After its Sydney premiere in January 1920, The Man from Kangaroo proved popular with Australian audiences. The Port Pyrie Recorder reported of the film: 'The verdant beauty of the bush, the dust-swept areas of the scrub – you see them as they are’. Some reviewers, however, questioned the genuineness of the film’s Australian character. The Sydney Mail lamented: 'It seems a pity that so much Americanism should be injected into films that are advertised as purely Australian’. The Bulletin wrote: 'Uncle Sam soon gets in his dirty work, and the Australian story becomes starred and striped … When will we get an Australian film? Barring the Bloke pictures, they all have the flavour of chewing-gum.’

The Man from Kangaroo is today an intriguing amalgam of story ingredients, genres and performance styles, with some of its ingredients (boxing children, small town attitudes to social outcast) prefiguring John Ford’s rural American charmer, Just Pals (1920). Snowy Baker’s stunts are are peppered through a story that otherwise mixes gentle comedy, romance, woman-in-peril melodrama and suspense. Australian atmosphere, which the producers sought to bring to all their Snowy Baker films, derives mostly from the rural locations. There are charming glimpses of small-town life and its quirky characters, but there is too little of them amid an emphasis on action. Brownie Vernon demonstrates range as John Harland’s girlfriend Muriel, but in only one scene between herself and Baker – a bushland romantic scene – do the two have a chance to show the chemistry of attraction. Otherwise Baker, a performer whom most critics agreed could not act, has a tendency to look glazed in moments of repose.

Carroll-Baker’s next two films, The Shadow of Lightning Ridge (1920) and The Jackeroo of Coolabong (1920), also found Australian audience favour, and like The Man from Kangaroo, obtained American release. But for reasons that included Lucas’ alleged over-expenditure, by late August 1920 the Carrolls had ended the Carroll-Baker enterprise, and most of the American team members returned home. Snowy Baker moved to Hollywood that same month, and after starring in at least six US films from 1921 to 1924, spent most of his remaining life (he died in 1953) teaching other actors how to ride and do stunt work.
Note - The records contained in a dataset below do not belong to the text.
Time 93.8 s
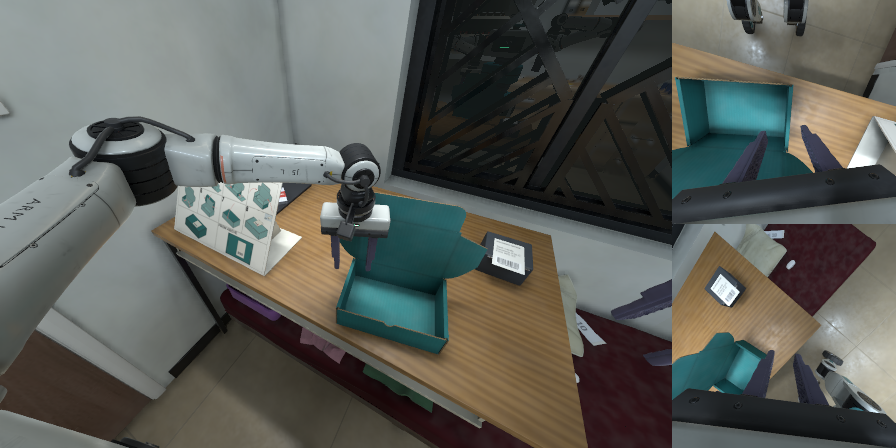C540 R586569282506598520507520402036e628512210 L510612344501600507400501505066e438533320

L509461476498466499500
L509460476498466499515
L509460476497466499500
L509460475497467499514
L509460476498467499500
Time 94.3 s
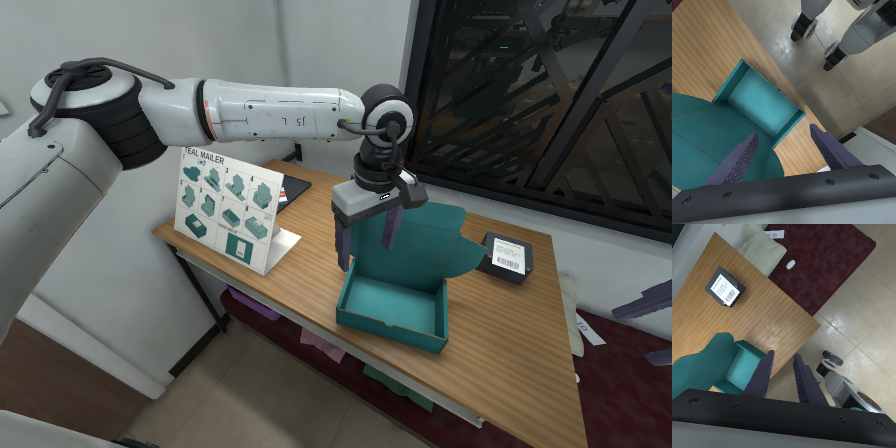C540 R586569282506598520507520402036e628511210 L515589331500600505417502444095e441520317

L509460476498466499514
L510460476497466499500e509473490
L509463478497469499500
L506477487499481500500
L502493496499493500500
Lucas continued as a supporting actor, and Bess Meredyth’s career soared with such significant writing credits as Ben Hur: A Tale of the Christ (1925), A Woman of Affairs (1928) and The Mark of Zorro (1940). In 1959-60 their son John Meredyth-Lucas worked in Sydney as a director on Whiplash, the first Australian television series produced for an international television market.